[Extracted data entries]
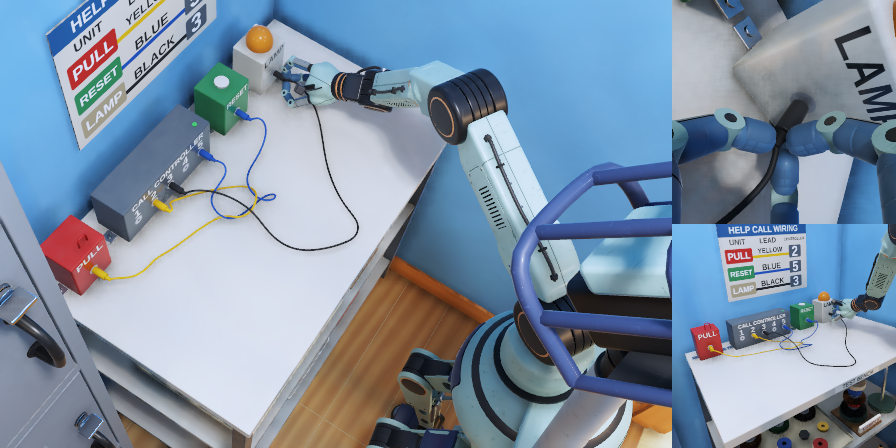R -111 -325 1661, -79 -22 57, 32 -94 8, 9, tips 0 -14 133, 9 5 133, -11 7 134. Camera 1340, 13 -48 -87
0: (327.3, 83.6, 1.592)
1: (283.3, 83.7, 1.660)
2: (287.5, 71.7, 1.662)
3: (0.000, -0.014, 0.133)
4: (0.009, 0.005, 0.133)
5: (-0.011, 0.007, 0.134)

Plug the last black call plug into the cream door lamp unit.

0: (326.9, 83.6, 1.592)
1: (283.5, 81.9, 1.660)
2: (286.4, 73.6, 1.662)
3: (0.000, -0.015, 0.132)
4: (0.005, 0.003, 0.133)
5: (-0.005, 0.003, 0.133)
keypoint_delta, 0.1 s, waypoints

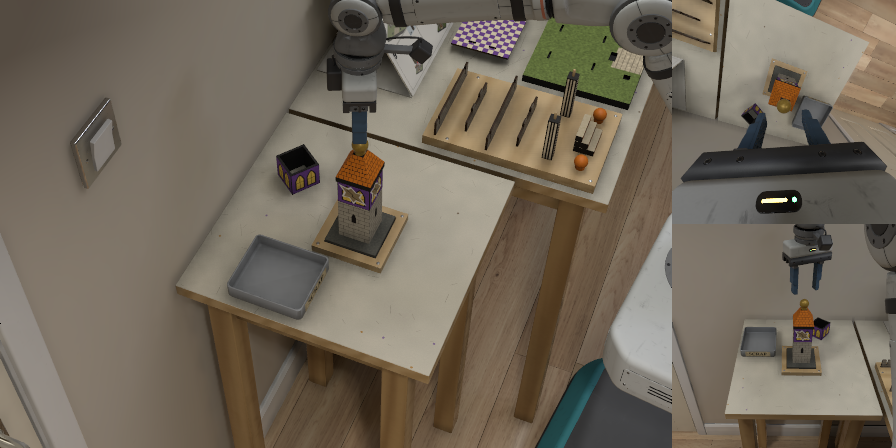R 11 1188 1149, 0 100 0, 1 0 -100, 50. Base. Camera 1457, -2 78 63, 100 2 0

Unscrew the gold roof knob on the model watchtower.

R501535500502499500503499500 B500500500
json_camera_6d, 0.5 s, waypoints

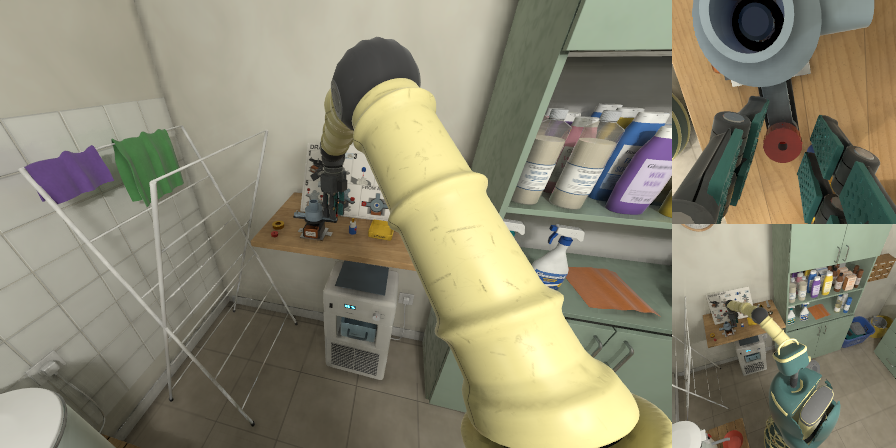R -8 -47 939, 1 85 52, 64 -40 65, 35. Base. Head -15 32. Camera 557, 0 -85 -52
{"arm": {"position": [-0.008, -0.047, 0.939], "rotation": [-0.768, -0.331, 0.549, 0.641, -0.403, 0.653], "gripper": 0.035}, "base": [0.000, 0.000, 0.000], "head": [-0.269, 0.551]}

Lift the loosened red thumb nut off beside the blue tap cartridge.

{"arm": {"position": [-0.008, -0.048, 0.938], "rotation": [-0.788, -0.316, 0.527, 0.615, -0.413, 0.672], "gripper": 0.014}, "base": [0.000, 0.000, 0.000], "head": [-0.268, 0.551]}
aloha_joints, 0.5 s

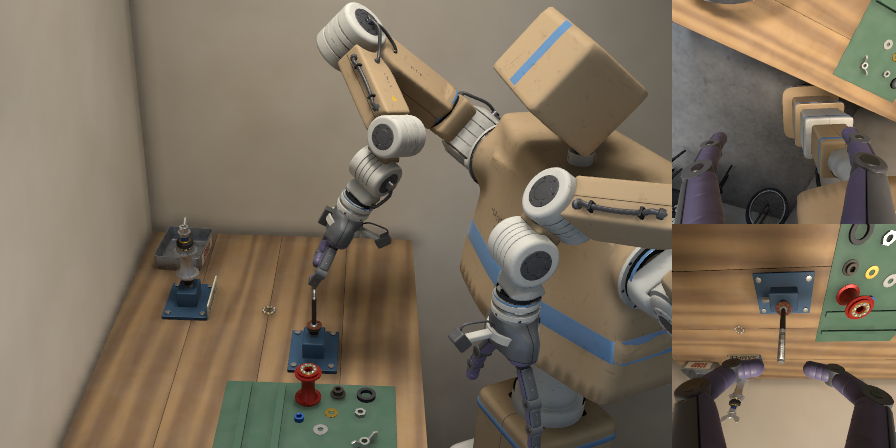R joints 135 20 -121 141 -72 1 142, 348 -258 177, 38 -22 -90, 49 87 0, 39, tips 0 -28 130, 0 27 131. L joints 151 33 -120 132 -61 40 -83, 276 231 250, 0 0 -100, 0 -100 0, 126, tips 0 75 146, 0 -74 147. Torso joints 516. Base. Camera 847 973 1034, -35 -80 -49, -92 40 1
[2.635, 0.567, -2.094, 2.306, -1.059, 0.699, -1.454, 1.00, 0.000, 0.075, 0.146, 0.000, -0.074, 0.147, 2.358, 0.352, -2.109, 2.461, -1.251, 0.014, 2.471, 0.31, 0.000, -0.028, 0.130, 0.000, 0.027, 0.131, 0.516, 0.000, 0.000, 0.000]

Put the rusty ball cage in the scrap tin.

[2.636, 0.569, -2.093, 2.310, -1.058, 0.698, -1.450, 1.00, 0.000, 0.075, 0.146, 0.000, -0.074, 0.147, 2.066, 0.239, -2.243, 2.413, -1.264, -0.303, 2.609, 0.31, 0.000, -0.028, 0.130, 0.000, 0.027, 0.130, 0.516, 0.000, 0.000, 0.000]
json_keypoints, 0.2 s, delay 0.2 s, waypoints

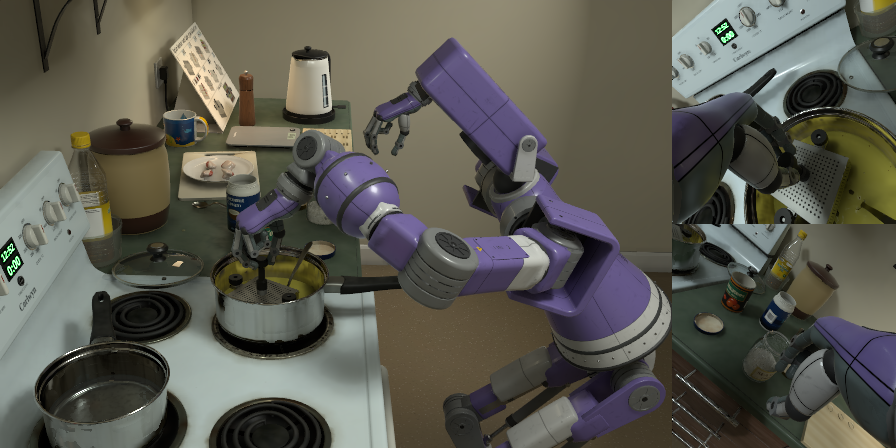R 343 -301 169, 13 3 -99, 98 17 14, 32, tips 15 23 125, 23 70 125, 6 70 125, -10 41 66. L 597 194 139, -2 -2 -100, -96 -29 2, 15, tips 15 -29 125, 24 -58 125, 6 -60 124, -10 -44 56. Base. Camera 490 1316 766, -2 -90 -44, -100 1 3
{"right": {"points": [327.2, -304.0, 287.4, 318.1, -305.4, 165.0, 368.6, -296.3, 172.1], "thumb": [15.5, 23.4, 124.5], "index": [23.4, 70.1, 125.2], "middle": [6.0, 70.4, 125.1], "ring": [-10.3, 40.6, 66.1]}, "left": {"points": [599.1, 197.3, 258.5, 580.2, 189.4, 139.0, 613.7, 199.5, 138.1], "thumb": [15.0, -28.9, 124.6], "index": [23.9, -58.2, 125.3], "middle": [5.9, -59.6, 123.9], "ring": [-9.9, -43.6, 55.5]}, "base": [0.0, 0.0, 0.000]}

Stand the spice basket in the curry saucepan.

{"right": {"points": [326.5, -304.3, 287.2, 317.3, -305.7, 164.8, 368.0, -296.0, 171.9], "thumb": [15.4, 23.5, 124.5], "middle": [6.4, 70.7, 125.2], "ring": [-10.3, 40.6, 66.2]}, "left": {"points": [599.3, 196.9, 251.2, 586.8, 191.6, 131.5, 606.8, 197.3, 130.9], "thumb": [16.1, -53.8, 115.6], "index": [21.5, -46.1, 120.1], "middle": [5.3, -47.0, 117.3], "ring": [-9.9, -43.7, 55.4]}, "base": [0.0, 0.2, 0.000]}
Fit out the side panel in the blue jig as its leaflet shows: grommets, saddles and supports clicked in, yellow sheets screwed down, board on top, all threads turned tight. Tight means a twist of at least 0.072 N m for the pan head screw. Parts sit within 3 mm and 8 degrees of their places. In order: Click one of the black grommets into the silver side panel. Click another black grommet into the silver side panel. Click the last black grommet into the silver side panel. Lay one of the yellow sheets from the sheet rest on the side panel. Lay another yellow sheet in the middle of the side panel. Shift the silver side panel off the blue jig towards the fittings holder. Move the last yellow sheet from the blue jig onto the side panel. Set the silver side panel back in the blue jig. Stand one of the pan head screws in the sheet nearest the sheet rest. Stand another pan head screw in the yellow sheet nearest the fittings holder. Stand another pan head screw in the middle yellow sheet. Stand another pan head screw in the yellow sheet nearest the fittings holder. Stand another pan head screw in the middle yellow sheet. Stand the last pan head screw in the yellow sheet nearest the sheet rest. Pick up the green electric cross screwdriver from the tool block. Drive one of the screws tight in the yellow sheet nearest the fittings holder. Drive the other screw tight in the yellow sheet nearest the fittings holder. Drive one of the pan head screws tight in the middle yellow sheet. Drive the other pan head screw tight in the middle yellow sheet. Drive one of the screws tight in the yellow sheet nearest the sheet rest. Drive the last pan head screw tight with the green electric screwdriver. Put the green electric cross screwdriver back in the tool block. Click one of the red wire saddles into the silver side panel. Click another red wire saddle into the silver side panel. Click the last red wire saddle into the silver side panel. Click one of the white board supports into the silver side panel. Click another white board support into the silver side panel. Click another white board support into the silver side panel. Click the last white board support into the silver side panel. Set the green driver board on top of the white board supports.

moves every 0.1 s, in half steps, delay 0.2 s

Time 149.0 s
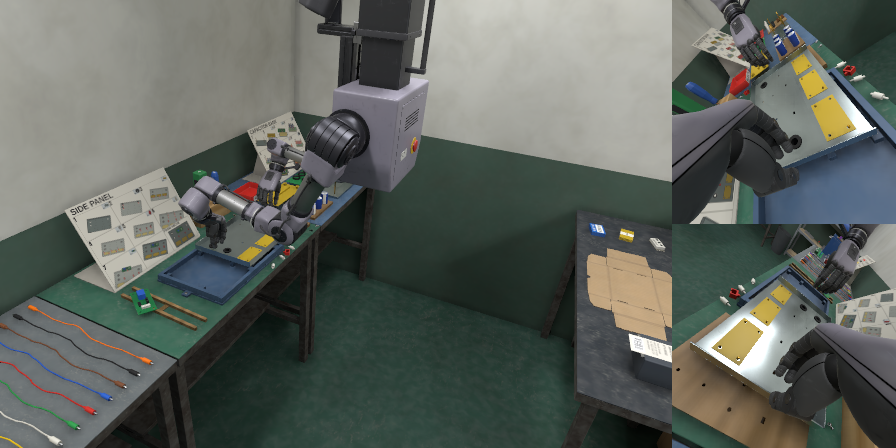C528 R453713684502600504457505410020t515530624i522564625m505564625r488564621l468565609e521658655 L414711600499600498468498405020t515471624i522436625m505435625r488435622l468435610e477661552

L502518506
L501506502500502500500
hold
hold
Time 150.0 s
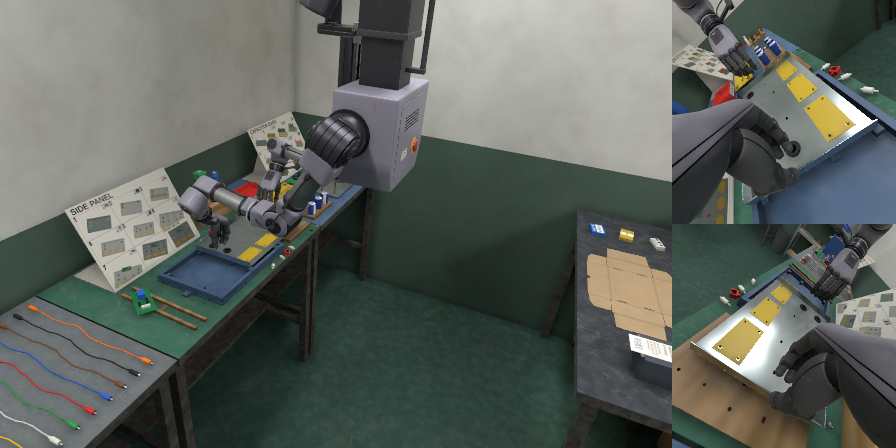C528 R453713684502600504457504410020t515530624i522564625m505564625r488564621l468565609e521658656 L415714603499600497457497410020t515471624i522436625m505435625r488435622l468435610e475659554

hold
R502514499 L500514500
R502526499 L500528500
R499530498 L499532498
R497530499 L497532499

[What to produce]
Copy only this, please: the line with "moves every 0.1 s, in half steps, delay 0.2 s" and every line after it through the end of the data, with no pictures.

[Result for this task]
moves every 0.1 s, in half steps, delay 0.2 s

Time 149.0 s
C528 R453713684502600504457505410020t515530624i522564625m505564625r488564621l468565609e521658655 L414711600499600498468498405020t515471624i522436625m505435625r488435622l468435610e477661552

L502518506
L501506502500502500500
hold
hold
Time 150.0 s
C528 R453713684502600504457504410020t515530624i522564625m505564625r488564621l468565609e521658656 L415714603499600497457497410020t515471624i522436625m505435625r488435622l468435610e475659554

hold
R502514499 L500514500
R502526499 L500528500
R499530498 L499532498
R497530499 L497532499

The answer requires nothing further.